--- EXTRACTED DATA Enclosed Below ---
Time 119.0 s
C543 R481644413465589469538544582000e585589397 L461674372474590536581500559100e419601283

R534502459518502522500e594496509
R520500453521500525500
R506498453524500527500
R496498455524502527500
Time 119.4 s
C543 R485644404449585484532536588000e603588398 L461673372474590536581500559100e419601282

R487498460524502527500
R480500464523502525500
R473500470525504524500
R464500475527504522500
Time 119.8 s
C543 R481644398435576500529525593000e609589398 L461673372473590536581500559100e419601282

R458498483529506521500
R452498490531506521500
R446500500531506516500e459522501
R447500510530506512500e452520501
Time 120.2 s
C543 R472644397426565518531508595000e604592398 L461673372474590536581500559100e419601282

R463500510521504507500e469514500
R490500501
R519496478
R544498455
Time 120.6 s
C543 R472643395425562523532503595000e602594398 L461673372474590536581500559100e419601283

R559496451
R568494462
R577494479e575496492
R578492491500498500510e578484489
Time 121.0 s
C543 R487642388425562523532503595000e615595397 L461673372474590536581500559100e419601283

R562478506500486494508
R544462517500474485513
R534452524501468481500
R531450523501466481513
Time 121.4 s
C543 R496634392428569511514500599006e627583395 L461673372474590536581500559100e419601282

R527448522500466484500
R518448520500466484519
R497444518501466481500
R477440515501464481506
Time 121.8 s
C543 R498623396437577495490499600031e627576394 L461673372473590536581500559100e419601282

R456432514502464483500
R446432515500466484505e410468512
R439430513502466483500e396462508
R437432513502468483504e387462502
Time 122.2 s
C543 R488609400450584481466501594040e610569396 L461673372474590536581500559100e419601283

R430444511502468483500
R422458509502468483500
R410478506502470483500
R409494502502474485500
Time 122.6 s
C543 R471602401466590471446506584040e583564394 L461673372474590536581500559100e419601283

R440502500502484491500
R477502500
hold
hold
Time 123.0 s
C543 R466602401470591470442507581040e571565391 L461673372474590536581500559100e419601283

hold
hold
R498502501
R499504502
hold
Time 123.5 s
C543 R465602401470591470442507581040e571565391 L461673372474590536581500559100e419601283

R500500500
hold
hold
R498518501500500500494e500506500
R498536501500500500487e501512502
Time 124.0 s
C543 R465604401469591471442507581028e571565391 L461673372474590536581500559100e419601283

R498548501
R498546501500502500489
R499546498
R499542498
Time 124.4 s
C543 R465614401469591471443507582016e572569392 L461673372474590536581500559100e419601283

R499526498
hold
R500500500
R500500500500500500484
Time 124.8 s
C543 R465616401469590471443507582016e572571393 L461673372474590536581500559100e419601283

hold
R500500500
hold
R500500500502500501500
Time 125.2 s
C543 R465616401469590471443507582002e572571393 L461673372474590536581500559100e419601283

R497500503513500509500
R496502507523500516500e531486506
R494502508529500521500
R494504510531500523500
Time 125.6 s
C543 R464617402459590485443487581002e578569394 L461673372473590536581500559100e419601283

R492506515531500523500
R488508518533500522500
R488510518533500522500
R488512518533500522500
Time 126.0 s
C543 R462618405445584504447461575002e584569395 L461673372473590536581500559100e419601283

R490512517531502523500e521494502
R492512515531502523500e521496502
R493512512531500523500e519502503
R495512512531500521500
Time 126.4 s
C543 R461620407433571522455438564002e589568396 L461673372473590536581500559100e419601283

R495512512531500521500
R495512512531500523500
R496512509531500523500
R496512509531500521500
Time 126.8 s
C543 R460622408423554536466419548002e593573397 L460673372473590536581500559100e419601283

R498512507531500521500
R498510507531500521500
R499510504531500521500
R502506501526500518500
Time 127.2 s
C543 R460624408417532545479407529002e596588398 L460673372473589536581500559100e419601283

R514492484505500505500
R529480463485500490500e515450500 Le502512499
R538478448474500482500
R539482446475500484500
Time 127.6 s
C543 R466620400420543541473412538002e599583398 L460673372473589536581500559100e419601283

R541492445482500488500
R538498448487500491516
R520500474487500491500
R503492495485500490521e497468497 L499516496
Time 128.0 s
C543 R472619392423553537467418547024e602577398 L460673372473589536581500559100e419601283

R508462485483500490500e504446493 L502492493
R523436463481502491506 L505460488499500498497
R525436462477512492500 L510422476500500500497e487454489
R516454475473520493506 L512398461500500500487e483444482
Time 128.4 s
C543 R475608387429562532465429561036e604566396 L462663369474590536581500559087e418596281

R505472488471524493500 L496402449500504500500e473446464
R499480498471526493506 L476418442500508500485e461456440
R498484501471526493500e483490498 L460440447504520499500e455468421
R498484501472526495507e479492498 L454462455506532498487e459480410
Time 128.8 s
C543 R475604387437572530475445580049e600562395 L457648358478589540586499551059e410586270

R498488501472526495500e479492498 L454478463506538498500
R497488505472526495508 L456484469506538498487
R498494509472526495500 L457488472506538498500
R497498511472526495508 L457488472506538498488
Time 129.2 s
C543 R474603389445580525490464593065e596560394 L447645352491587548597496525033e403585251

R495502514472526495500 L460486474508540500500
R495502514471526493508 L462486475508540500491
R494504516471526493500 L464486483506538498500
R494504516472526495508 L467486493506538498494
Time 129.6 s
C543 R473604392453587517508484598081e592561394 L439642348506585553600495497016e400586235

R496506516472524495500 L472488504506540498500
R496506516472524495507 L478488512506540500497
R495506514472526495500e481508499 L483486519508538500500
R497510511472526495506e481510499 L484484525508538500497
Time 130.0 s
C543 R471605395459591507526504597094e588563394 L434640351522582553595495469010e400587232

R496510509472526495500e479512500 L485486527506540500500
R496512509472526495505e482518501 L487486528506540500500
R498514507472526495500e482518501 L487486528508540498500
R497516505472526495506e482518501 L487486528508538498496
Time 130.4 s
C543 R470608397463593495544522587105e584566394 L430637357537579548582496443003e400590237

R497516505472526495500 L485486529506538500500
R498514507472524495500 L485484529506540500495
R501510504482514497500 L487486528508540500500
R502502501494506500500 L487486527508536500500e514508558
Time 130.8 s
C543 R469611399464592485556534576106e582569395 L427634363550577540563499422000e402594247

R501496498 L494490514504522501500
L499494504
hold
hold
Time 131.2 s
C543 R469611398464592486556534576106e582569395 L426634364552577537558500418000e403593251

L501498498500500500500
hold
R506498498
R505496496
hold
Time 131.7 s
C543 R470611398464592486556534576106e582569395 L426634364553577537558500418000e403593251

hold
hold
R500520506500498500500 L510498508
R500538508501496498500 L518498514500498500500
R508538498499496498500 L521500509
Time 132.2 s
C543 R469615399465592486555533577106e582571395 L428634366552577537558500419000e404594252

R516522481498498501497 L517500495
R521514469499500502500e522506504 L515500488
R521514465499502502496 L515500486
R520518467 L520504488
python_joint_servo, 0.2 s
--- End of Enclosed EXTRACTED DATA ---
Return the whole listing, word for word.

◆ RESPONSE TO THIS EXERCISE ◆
Time 119.0 s
C543 R481644413465589469538544582000e585589397 L461674372474590536581500559100e419601283

R534502459518502522500e594496509
R520500453521500525500
R506498453524500527500
R496498455524502527500
Time 119.4 s
C543 R485644404449585484532536588000e603588398 L461673372474590536581500559100e419601282

R487498460524502527500
R480500464523502525500
R473500470525504524500
R464500475527504522500
Time 119.8 s
C543 R481644398435576500529525593000e609589398 L461673372473590536581500559100e419601282

R458498483529506521500
R452498490531506521500
R446500500531506516500e459522501
R447500510530506512500e452520501
Time 120.2 s
C543 R472644397426565518531508595000e604592398 L461673372474590536581500559100e419601282

R463500510521504507500e469514500
R490500501
R519496478
R544498455
Time 120.6 s
C543 R472643395425562523532503595000e602594398 L461673372474590536581500559100e419601283

R559496451
R568494462
R577494479e575496492
R578492491500498500510e578484489
Time 121.0 s
C543 R487642388425562523532503595000e615595397 L461673372474590536581500559100e419601283

R562478506500486494508
R544462517500474485513
R534452524501468481500
R531450523501466481513
Time 121.4 s
C543 R496634392428569511514500599006e627583395 L461673372474590536581500559100e419601282

R527448522500466484500
R518448520500466484519
R497444518501466481500
R477440515501464481506
Time 121.8 s
C543 R498623396437577495490499600031e627576394 L461673372473590536581500559100e419601282

R456432514502464483500
R446432515500466484505e410468512
R439430513502466483500e396462508
R437432513502468483504e387462502
Time 122.2 s
C543 R488609400450584481466501594040e610569396 L461673372474590536581500559100e419601283

R430444511502468483500
R422458509502468483500
R410478506502470483500
R409494502502474485500
Time 122.6 s
C543 R471602401466590471446506584040e583564394 L461673372474590536581500559100e419601283

R440502500502484491500
R477502500
hold
hold
Time 123.0 s
C543 R466602401470591470442507581040e571565391 L461673372474590536581500559100e419601283

hold
hold
R498502501
R499504502
hold
Time 123.5 s
C543 R465602401470591470442507581040e571565391 L461673372474590536581500559100e419601283

R500500500
hold
hold
R498518501500500500494e500506500
R498536501500500500487e501512502
Time 124.0 s
C543 R465604401469591471442507581028e571565391 L461673372474590536581500559100e419601283

R498548501
R498546501500502500489
R499546498
R499542498
Time 124.4 s
C543 R465614401469591471443507582016e572569392 L461673372474590536581500559100e419601283

R499526498
hold
R500500500
R500500500500500500484
Time 124.8 s
C543 R465616401469590471443507582016e572571393 L461673372474590536581500559100e419601283

hold
R500500500
hold
R500500500502500501500
Time 125.2 s
C543 R465616401469590471443507582002e572571393 L461673372474590536581500559100e419601283

R497500503513500509500
R496502507523500516500e531486506
R494502508529500521500
R494504510531500523500
Time 125.6 s
C543 R464617402459590485443487581002e578569394 L461673372473590536581500559100e419601283

R492506515531500523500
R488508518533500522500
R488510518533500522500
R488512518533500522500
Time 126.0 s
C543 R462618405445584504447461575002e584569395 L461673372473590536581500559100e419601283

R490512517531502523500e521494502
R492512515531502523500e521496502
R493512512531500523500e519502503
R495512512531500521500
Time 126.4 s
C543 R461620407433571522455438564002e589568396 L461673372473590536581500559100e419601283

R495512512531500521500
R495512512531500523500
R496512509531500523500
R496512509531500521500
Time 126.8 s
C543 R460622408423554536466419548002e593573397 L460673372473590536581500559100e419601283

R498512507531500521500
R498510507531500521500
R499510504531500521500
R502506501526500518500
Time 127.2 s
C543 R460624408417532545479407529002e596588398 L460673372473589536581500559100e419601283

R514492484505500505500
R529480463485500490500e515450500 Le502512499
R538478448474500482500
R539482446475500484500
Time 127.6 s
C543 R466620400420543541473412538002e599583398 L460673372473589536581500559100e419601283

R541492445482500488500
R538498448487500491516
R520500474487500491500
R503492495485500490521e497468497 L499516496
Time 128.0 s
C543 R472619392423553537467418547024e602577398 L460673372473589536581500559100e419601283

R508462485483500490500e504446493 L502492493
R523436463481502491506 L505460488499500498497
R525436462477512492500 L510422476500500500497e487454489
R516454475473520493506 L512398461500500500487e483444482
Time 128.4 s
C543 R475608387429562532465429561036e604566396 L462663369474590536581500559087e418596281

R505472488471524493500 L496402449500504500500e473446464
R499480498471526493506 L476418442500508500485e461456440
R498484501471526493500e483490498 L460440447504520499500e455468421
R498484501472526495507e479492498 L454462455506532498487e459480410
Time 128.8 s
C543 R475604387437572530475445580049e600562395 L457648358478589540586499551059e410586270

R498488501472526495500e479492498 L454478463506538498500
R497488505472526495508 L456484469506538498487
R498494509472526495500 L457488472506538498500
R497498511472526495508 L457488472506538498488
Time 129.2 s
C543 R474603389445580525490464593065e596560394 L447645352491587548597496525033e403585251

R495502514472526495500 L460486474508540500500
R495502514471526493508 L462486475508540500491
R494504516471526493500 L464486483506538498500
R494504516472526495508 L467486493506538498494
Time 129.6 s
C543 R473604392453587517508484598081e592561394 L439642348506585553600495497016e400586235

R496506516472524495500 L472488504506540498500
R496506516472524495507 L478488512506540500497
R495506514472526495500e481508499 L483486519508538500500
R497510511472526495506e481510499 L484484525508538500497
Time 130.0 s
C543 R471605395459591507526504597094e588563394 L434640351522582553595495469010e400587232

R496510509472526495500e479512500 L485486527506540500500
R496512509472526495505e482518501 L487486528506540500500
R498514507472526495500e482518501 L487486528508540498500
R497516505472526495506e482518501 L487486528508538498496
Time 130.4 s
C543 R470608397463593495544522587105e584566394 L430637357537579548582496443003e400590237

R497516505472526495500 L485486529506538500500
R498514507472524495500 L485484529506540500495
R501510504482514497500 L487486528508540500500
R502502501494506500500 L487486527508536500500e514508558
Time 130.8 s
C543 R469611399464592485556534576106e582569395 L427634363550577540563499422000e402594247

R501496498 L494490514504522501500
L499494504
hold
hold
Time 131.2 s
C543 R469611398464592486556534576106e582569395 L426634364552577537558500418000e403593251

L501498498500500500500
hold
R506498498
R505496496
hold
Time 131.7 s
C543 R470611398464592486556534576106e582569395 L426634364553577537558500418000e403593251

hold
hold
R500520506500498500500 L510498508
R500538508501496498500 L518498514500498500500
R508538498499496498500 L521500509
Time 132.2 s
C543 R469615399465592486555533577106e582571395 L428634366552577537558500419000e404594252

R516522481498498501497 L517500495
R521514469499500502500e522506504 L515500488
R521514465499502502496 L515500486
R520518467 L520504488
python_joint_servo, 0.2 s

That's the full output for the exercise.